Concentrations of IL-1β (A and C) or TNF-α (B and D) in culture supernatants of neutrophils lacking the indicated TLRs or inflammasome components. Supernatants were collected at 24 h after infection with live bacteria (MOI 20). Positive controls consisted of cells treated with LPS (0.1μg/ml) and then pulsed with ATP (5mM) for 30 min before collecting the supernatants. Data are expressed as means + SD of three independent observations, each conducted with cells from a different animal. *, p<0.05 versus WT mice, as determined by one-way analysis of variance and the Student's-Keuls-Newman test. E, Western blot analysis, using anti-IL-1β antibodies, of lysates from neutrophils lacking the indicated inflammasome components. Neutrophils were infected with GBS (MOI 20) for 4h.
Fig 6.
IL-1β processing by neutrophils is mediated by caspase-1.

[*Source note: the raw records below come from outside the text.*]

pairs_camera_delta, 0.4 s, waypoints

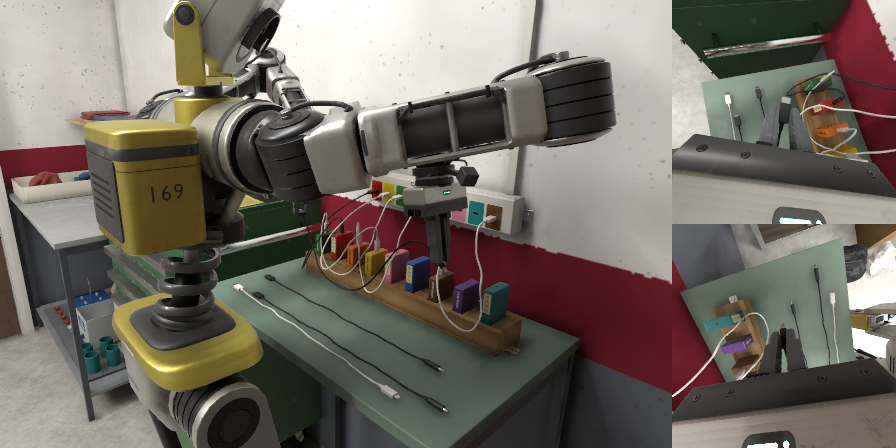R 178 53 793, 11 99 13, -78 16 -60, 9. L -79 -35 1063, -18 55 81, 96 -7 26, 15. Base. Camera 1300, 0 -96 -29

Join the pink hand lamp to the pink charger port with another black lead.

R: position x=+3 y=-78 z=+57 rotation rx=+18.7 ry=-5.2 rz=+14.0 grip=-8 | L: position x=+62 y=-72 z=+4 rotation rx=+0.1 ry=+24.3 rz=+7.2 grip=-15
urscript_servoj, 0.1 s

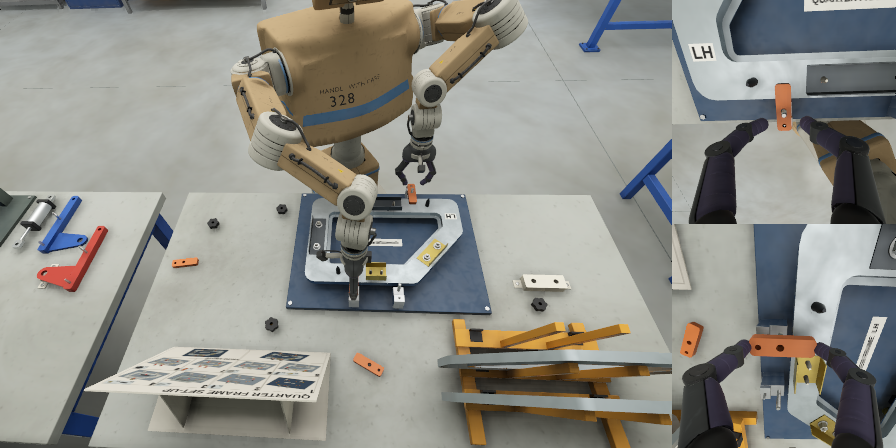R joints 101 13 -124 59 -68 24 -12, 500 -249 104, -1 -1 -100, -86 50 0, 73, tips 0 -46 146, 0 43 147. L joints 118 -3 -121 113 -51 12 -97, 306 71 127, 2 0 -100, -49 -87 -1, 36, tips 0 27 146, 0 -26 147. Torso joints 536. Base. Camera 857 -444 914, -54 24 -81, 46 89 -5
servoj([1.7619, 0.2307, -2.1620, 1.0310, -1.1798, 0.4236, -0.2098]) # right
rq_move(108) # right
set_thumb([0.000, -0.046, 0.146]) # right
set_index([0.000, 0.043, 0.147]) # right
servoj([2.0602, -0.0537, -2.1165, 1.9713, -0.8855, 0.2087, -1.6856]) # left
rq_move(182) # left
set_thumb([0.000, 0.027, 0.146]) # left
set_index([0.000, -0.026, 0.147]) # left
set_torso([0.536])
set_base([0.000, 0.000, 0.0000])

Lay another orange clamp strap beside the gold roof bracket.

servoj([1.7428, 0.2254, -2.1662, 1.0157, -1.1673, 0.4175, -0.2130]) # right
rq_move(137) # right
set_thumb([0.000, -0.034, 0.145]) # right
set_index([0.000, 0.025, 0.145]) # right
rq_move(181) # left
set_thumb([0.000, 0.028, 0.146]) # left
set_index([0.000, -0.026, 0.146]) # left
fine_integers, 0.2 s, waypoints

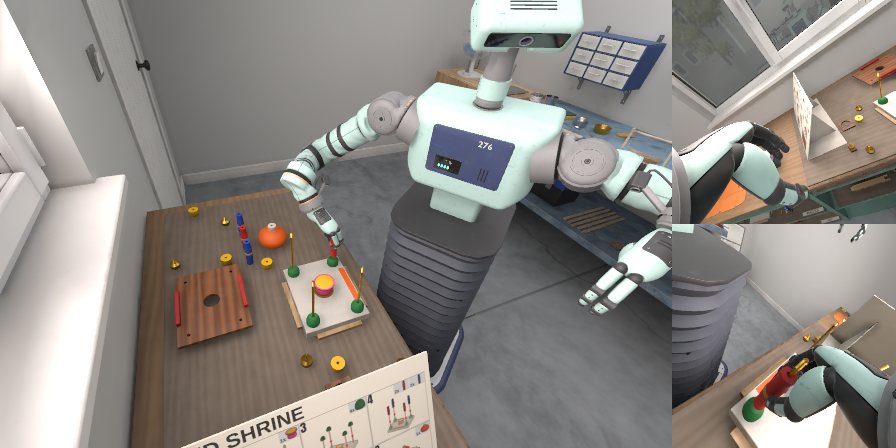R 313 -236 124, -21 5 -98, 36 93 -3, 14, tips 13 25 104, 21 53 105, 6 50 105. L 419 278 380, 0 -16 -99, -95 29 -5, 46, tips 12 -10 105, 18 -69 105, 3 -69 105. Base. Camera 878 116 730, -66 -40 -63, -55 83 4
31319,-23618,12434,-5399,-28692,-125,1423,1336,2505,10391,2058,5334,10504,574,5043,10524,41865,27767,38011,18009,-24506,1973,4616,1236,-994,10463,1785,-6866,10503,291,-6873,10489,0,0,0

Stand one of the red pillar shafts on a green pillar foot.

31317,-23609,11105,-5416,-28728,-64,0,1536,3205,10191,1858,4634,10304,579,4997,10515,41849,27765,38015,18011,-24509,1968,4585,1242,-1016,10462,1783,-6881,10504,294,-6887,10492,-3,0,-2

Mouse neutrophils (5 x 105/well) were incubated for 1 h in the presence of Z-VAD, YVAD-CHO, IETD, AEBSF, NE (all at a concentration of 10μM), or CGi (0.5μM). Live GBS (MOI 20) were added and secreted IL-1β (A, C) and TNF-α (B, D) were measured in culture supernatants after 24 h of incubation. Data are expressed as means + SD of three independent observations, each conducted with cells from a different animal. *, p<0.05 versus untreated cells, as determined by one-way analysis of variance and the Student's–Keuls–Newman test.
Fig 7.
GBS β-hemolysin, but not CAMP factor, is involved IL-1β release.
Concentrations of IL-1β in supernatants of WT neutrophil cultures collected at 24 h after infection with live GBS (MOI 20). WT strain NEM316 or its isogenic mutants deficient in β-hemolysin (ΔcylE), CAMP factor (Δcfb), or both (ΔcylE Δcfb) were used for stimulation. Data are expressed as means + SD of three independent observations, each conducted with cells from a different animal.